PS 23-63 - The spatial fingerprint of climate effects on forest recruitment

Tuesday, August 13, 2019
Exhibit Hall, Kentucky International Convention Center
Claire Retter and Paige Copenhaver-Parry, Department of Biology, George Fox University, Newberg, OR
Background/Question/Methods

Mismatches between the fine spatial scales at which ecological processes operate and the coarser scales at which climate data are often available are increasingly recognized as a limitation to robust projections of climate change impacts on species. Recruitment has been implicated as a critical bottleneck in tree population dynamics, and may be decoupled from coarse-scale regional climate due to the buffering effect of the forest canopy. The goal of this study was to determine whether seedling recruitment patterns of two Pacific Northwest tree species are better explained by fine-scale, below-canopy climate than coarse-scale climate estimates across their ranges. We addressed this objective by utilizing a relatively novel climate dataset from a long-term network of below-canopy, plot-level climate stations located in Douglas-fir forests extending from the Oregon coast to the eastern slope of the Cascade Range in Oregon. Biologically-relevant climate variables including soil moisture and temperature and air moisture and temperature were evaluated against PRISM climate estimates in a series of hierarchical Bayesian Poisson regression models used to quantify the relationships between climate and seedling densities of two focal species – western hemlock and Douglas-fir. Model performance was compared across models calibrated on below-canopy climate data versus PRISM data.

Results/Conclusions

PRISM and plot-level climate data were moderately correlated at all sites, but climatic buffering by the forest canopy was apparent when comparing variability in both data sets. In general, below-canopy, plot-level climate variables showed reduced variability relative to analogous PRISM variables and demonstrated reduced temperature extremes and greater water availability. Correlations between temperature variables across the two datasets were stronger than for moisture variables. Preliminary model results indicate that below-canopy, plot-level climate is slightly more strongly associated with patterns of seedling density than PRISM climate estimates, but differences in model performance were minimal.

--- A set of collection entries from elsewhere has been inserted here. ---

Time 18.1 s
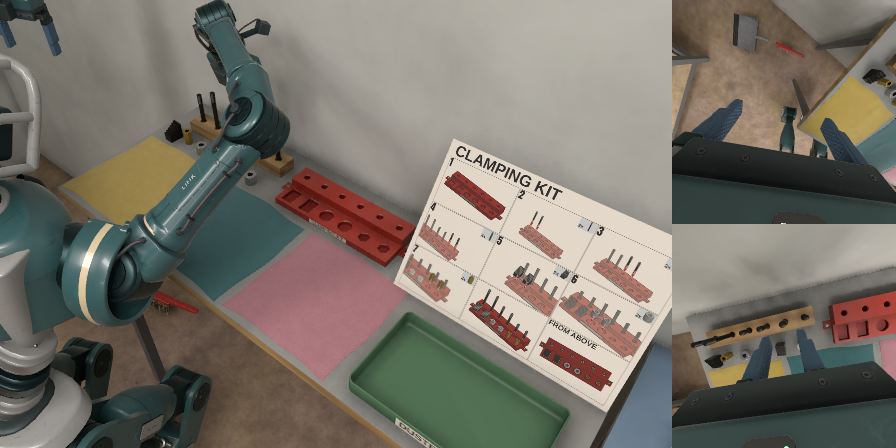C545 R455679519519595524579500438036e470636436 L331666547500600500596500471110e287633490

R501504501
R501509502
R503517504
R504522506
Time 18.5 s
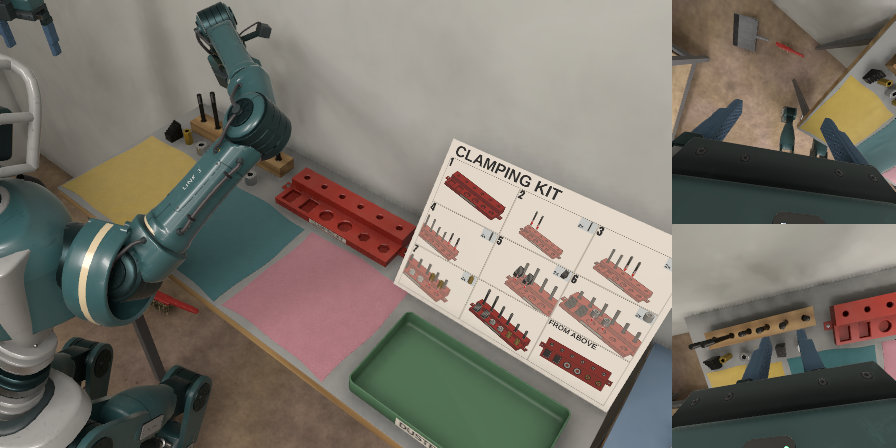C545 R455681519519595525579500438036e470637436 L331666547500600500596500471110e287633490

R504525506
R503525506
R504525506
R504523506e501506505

The greatest differences in model performance were observed when soil temperature and moisture within the upper 15cm of soil were used to represent plot-level, below-canopy climate. Overall, these findings indicate that improvements in understanding climatic impacts by using fine-scale climate data may largely depend upon the biological relevance of available climate variables. Analogous variables at different spatial scales may produce qualitatively similar results, but inclusion of more proximal variables such as soil temperature and moisture may improve predictions of climatic impacts on seedling recruitment.